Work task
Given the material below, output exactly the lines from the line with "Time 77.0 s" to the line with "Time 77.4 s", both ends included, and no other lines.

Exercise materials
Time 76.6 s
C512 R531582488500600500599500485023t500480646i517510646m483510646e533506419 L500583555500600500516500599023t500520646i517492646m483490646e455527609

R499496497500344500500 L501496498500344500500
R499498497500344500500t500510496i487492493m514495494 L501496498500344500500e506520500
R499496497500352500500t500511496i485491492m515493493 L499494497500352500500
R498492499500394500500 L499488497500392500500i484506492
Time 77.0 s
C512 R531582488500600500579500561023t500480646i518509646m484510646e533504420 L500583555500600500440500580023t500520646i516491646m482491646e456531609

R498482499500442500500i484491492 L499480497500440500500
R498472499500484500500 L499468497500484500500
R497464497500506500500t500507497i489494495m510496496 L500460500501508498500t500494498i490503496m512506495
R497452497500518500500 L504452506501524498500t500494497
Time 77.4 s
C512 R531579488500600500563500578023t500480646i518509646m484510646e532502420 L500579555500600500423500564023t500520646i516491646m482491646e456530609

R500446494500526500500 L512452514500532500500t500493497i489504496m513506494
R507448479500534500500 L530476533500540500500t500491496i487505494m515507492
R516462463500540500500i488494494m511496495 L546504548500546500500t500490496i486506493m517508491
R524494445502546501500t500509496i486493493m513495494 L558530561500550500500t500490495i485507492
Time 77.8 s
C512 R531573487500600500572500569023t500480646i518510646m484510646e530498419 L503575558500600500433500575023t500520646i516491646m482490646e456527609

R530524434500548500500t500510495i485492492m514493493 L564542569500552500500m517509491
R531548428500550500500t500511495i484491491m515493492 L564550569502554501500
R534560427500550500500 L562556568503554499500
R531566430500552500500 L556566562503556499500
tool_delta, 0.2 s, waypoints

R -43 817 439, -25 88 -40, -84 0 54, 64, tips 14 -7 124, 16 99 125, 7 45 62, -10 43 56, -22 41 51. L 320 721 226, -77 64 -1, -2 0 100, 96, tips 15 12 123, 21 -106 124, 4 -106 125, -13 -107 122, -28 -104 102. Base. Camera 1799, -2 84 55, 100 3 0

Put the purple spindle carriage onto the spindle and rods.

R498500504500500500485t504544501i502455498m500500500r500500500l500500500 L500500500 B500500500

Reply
Time 77.0 s
C512 R531582488500600500579500561023t500480646i518509646m484510646e533504420 L500583555500600500440500580023t500520646i516491646m482491646e456531609

R498482499500442500500i484491492 L499480497500440500500
R498472499500484500500 L499468497500484500500
R497464497500506500500t500507497i489494495m510496496 L500460500501508498500t500494498i490503496m512506495
R497452497500518500500 L504452506501524498500t500494497
Time 77.4 s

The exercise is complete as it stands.